Joseph Potvin of The Opman Company has sent me an “operational summary of the Ikon monetary standard and unit of account”, which I am pleased to share with visitors to this website. Thank you, Joseph, for going through the book so carefully and distilling the reforms it proposes in Part 4 to the global financial system (GFC). Comments are very welcome.

Robert Pringle defines the Ikon as a constant fraction of the total of tradable equity claims on real assets in the global economy, a globally diversified basket of shares selected to represent ownership of the world’s total invested assets. An Ikon would be an established fraction of the global equity market portfolio, so that its value would increase/decrease with growth/decline in economic activity. For example, one Ikon could initially be calibrated as, say, one trillionth of the outstanding value of all equity shares traded on all the world’s recognized stock markets.

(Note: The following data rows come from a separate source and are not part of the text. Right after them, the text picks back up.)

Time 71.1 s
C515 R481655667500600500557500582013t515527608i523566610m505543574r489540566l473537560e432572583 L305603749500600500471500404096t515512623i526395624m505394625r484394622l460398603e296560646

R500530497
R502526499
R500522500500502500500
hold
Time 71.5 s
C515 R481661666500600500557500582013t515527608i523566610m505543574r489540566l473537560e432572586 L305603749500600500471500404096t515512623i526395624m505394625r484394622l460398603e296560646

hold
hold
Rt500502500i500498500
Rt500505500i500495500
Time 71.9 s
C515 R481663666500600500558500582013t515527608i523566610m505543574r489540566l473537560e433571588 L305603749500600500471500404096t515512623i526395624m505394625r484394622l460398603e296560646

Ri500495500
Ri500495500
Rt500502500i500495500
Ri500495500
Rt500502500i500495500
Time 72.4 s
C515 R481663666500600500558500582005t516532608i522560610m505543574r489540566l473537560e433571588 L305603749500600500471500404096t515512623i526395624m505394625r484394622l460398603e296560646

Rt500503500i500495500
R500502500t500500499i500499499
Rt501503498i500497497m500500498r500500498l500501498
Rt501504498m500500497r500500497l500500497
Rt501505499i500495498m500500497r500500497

In his proposal, currencies in circulation today would be convertible into Ikon units, and Ikon units will be convertible into bundles of shares, thereby providing money an anchor to the real economy that can be understood and monitored. Each currency would continue to circulate, but they would be defined to be fixed in terms of the Ikon’s diversified portfolio of claims on real assets. In practice, it is suggested that public and business trust in the Ikon’s maintenance monetary value would result in low demand for actual convertibility to shares.

These fixed values would be actively maintained by a currency board that operates much like the Hong Kong Monetary Authority which buys and sells HKD against USD within narrow margins. In this case, a board hosted by IMF or BIS would regulate the supply of Ikons by passively selling/redeeming shares on demand.

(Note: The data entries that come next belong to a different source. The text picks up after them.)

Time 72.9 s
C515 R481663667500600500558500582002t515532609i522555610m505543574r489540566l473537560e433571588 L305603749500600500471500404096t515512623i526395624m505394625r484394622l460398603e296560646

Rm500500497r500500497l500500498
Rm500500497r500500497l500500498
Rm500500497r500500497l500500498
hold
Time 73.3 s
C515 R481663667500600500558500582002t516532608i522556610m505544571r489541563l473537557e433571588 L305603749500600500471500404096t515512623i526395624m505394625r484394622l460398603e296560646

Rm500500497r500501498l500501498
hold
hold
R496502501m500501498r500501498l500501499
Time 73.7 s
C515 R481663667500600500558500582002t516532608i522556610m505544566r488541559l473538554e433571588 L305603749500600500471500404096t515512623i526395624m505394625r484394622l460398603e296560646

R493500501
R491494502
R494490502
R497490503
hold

Participating central banks would hold Ikon accounts with the currency board which would sell/redeem Ikons for eligible assets such as government debt securities at the market value of the Ikon. Each central bank would remain free to suspend their membership in the Ikon system, and while outside they may revise their exchange rate relative to the Ikon and all other currencies.

The transition

Pringle outlines potential transition to an Ikon Monetary Standard Unit of Account in the following five steps:

1. In collaboration with BIS and the IMF participating central banks manage their exchange rates within increasingly narrow ranges to establish stability of expectations amongst households, companies, financial institutions and governments.

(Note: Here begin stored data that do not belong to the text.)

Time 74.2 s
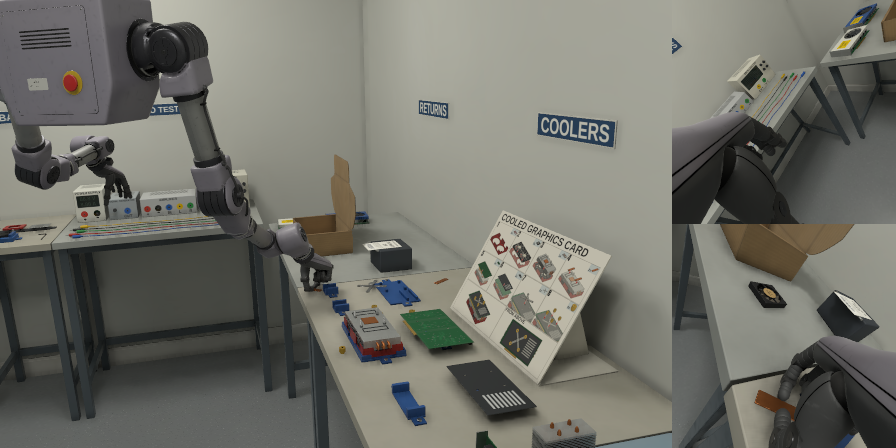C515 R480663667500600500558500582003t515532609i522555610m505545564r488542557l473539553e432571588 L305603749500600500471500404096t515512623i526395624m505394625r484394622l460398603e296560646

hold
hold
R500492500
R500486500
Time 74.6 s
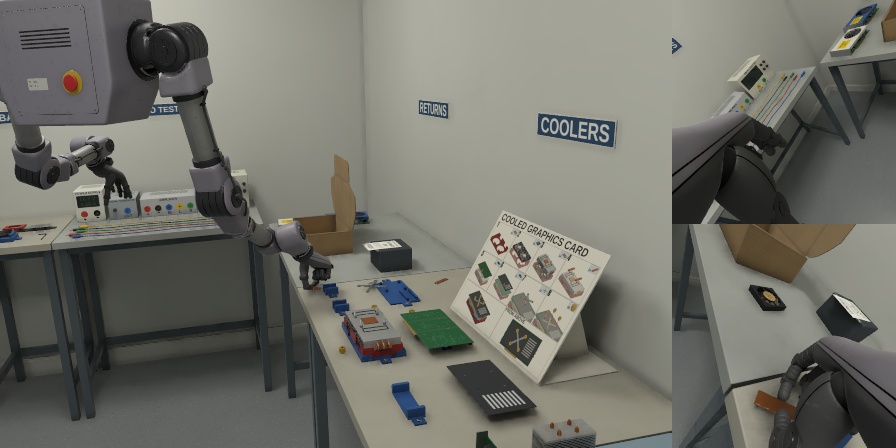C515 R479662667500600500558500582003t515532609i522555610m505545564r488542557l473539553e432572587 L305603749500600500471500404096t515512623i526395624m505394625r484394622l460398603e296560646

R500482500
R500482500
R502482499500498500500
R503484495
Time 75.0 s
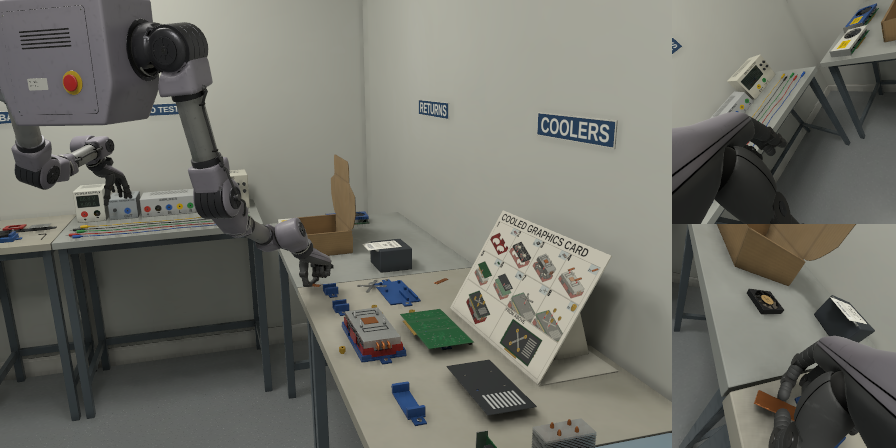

2. Participating central banks agree on a common temporary anchor for their currencies, which could take the form of targeting a common price measure or basket of commodities, or even gold alone.

3. Bank assets within all currency zones are converted into (redefined as) investments in securities held by mutual funds, i.e. as direct investments in the real economy. Liabilities become shares, wherein risks are borne by the investor (depositor). Since bank deposits would now be claims on the portfolio of assets held by each bank, depositors would earn a return tied to the performance of the portfolio. Making payments from such an account would require the transfer of a varying amount of units, depending on the value of the fund at the time (as with money market funds).

4. The temporary anchor is replaced by an agreement under an international treaty, which defines the Ikon’s globally diversified basket of tradable equity claims on real assets in the recognized exchanges of the global economy, based upon existing information systems in place at each exchange. The treaty would include a regulatory structure to ensure full transparency of assets held by mutual funds.

5. Potentially, as part of the treaty, banks would simply be redefined as consultancies or marketing firms selling a diversity of mutual funds registered as Ikon (real property funds; private equity funds; commercial paper funds; residual mortgage funds; small and medium enterprise funds; inflation-indexed funds). Banks would compete with each other, and depositors select the portfolios in which they wish to invest, from the range of options. Managers of these funds would be compensated with a percentage of the fund’s assets. Brokers would not be able to take positions as principals in the trading activities. Cash would be accessed through cash mutual funds that only hold cash assets — in effect, balances at the central bank.